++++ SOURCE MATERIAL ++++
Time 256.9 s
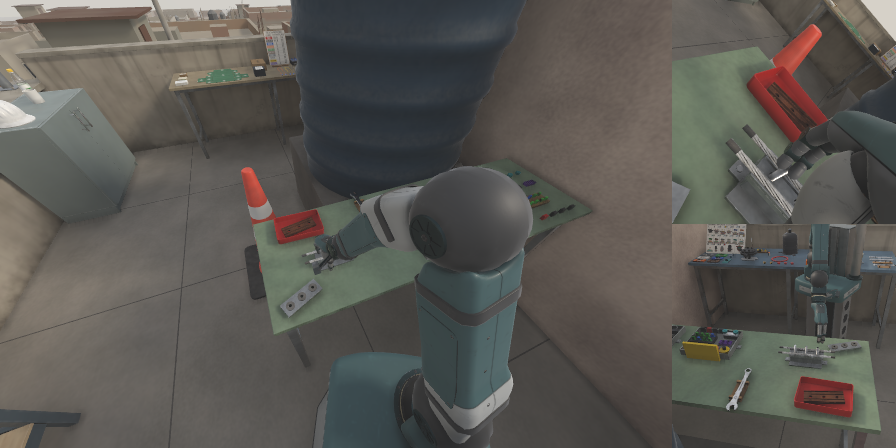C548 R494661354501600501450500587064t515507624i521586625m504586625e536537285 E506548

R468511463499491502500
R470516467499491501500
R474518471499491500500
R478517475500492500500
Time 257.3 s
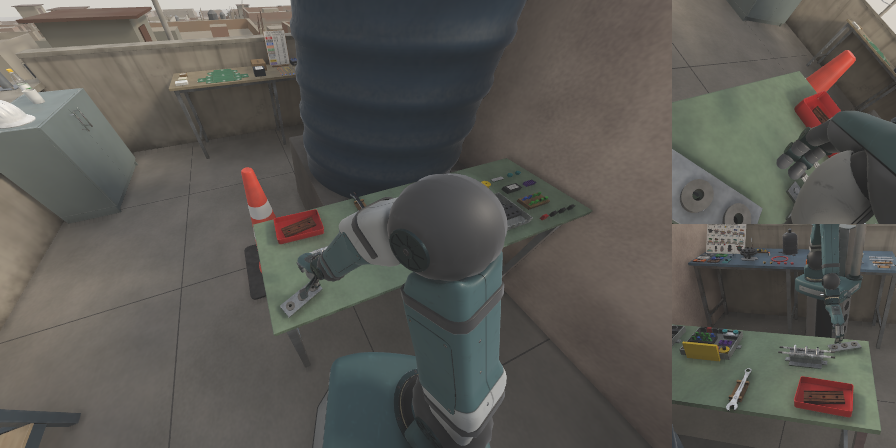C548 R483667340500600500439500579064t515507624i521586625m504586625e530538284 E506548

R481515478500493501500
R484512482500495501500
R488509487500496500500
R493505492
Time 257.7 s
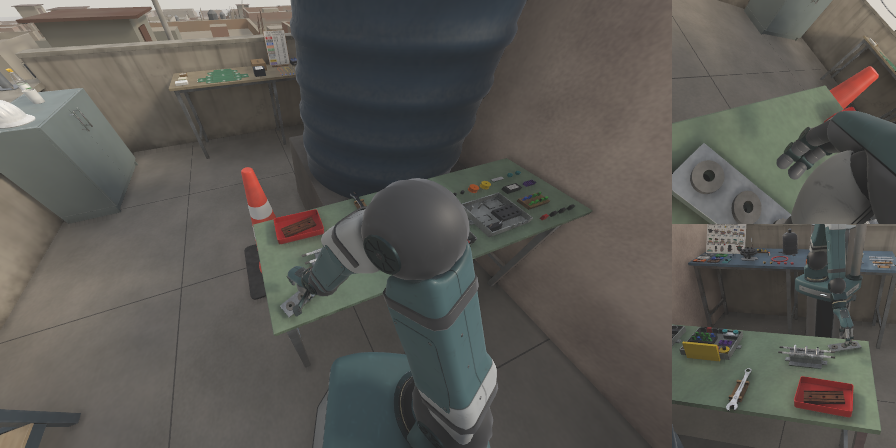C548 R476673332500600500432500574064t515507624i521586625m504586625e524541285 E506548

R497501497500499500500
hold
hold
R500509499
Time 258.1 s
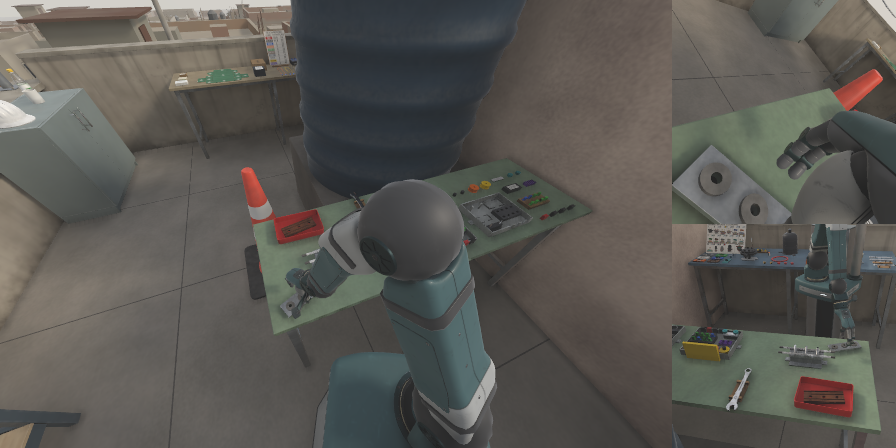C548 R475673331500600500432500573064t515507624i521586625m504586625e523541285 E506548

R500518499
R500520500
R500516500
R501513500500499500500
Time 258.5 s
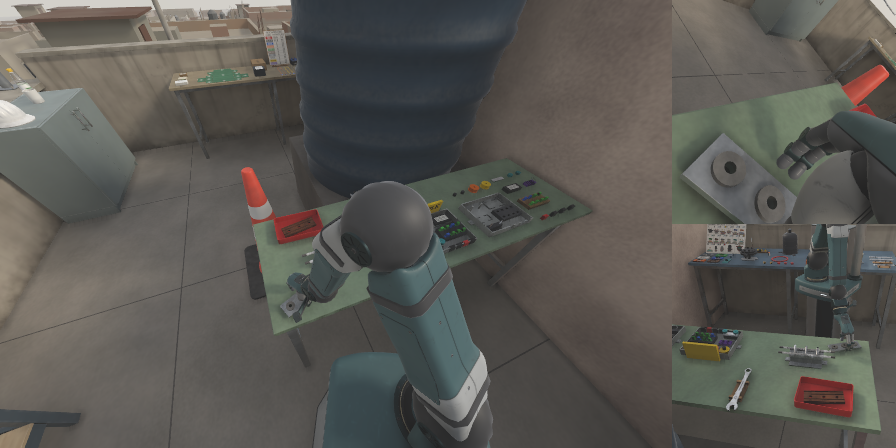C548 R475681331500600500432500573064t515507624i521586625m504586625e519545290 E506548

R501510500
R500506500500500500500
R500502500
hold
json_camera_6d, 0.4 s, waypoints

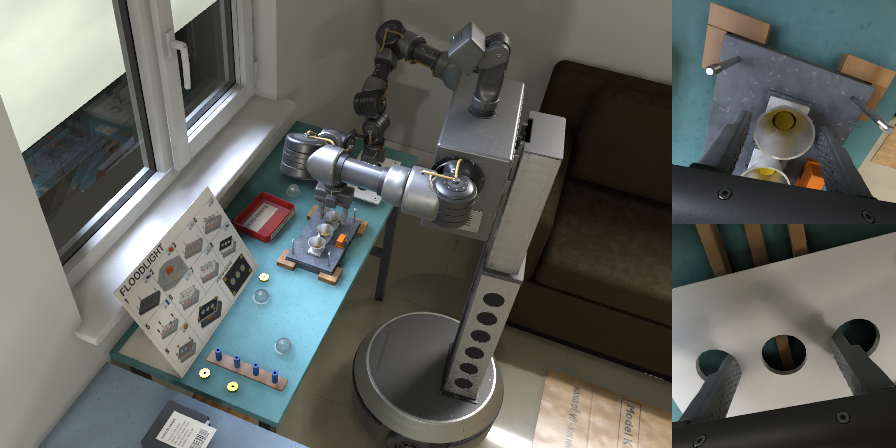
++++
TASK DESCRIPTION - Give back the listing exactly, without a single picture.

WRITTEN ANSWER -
Time 256.9 s
C548 R494661354501600501450500587064t515507624i521586625m504586625e536537285 E506548

R468511463499491502500
R470516467499491501500
R474518471499491500500
R478517475500492500500
Time 257.3 s
C548 R483667340500600500439500579064t515507624i521586625m504586625e530538284 E506548

R481515478500493501500
R484512482500495501500
R488509487500496500500
R493505492
Time 257.7 s
C548 R476673332500600500432500574064t515507624i521586625m504586625e524541285 E506548

R497501497500499500500
hold
hold
R500509499
Time 258.1 s
C548 R475673331500600500432500573064t515507624i521586625m504586625e523541285 E506548

R500518499
R500520500
R500516500
R501513500500499500500
Time 258.5 s
C548 R475681331500600500432500573064t515507624i521586625m504586625e519545290 E506548

R501510500
R500506500500500500500
R500502500
hold
json_camera_6d, 0.4 s, waypoints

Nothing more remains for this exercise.